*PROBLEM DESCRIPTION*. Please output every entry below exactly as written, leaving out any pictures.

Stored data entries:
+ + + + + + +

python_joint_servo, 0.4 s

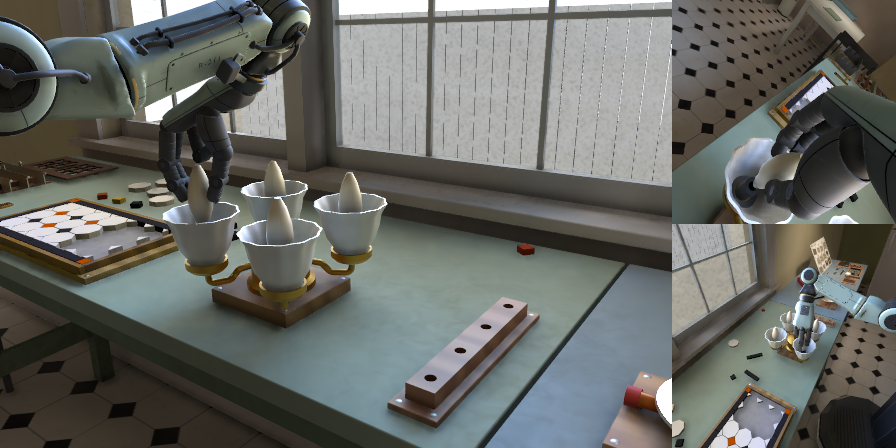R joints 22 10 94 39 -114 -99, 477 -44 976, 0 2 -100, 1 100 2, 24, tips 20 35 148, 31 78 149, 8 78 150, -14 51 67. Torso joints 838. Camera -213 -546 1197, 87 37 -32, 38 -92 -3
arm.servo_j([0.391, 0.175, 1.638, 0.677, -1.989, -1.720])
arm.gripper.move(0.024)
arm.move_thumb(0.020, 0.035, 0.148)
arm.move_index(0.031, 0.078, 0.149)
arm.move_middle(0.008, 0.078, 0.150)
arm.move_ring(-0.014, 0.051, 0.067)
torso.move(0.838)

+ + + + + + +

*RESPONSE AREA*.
python_joint_servo, 0.4 s

R joints 22 10 94 39 -114 -99, 477 -44 976, 0 2 -100, 1 100 2, 24, tips 20 35 148, 31 78 149, 8 78 150, -14 51 67. Torso joints 838. Camera -213 -546 1197, 87 37 -32, 38 -92 -3
arm.servo_j([0.391, 0.175, 1.638, 0.677, -1.989, -1.720])
arm.gripper.move(0.024)
arm.move_thumb(0.020, 0.035, 0.148)
arm.move_index(0.031, 0.078, 0.149)
arm.move_middle(0.008, 0.078, 0.150)
arm.move_ring(-0.014, 0.051, 0.067)
torso.move(0.838)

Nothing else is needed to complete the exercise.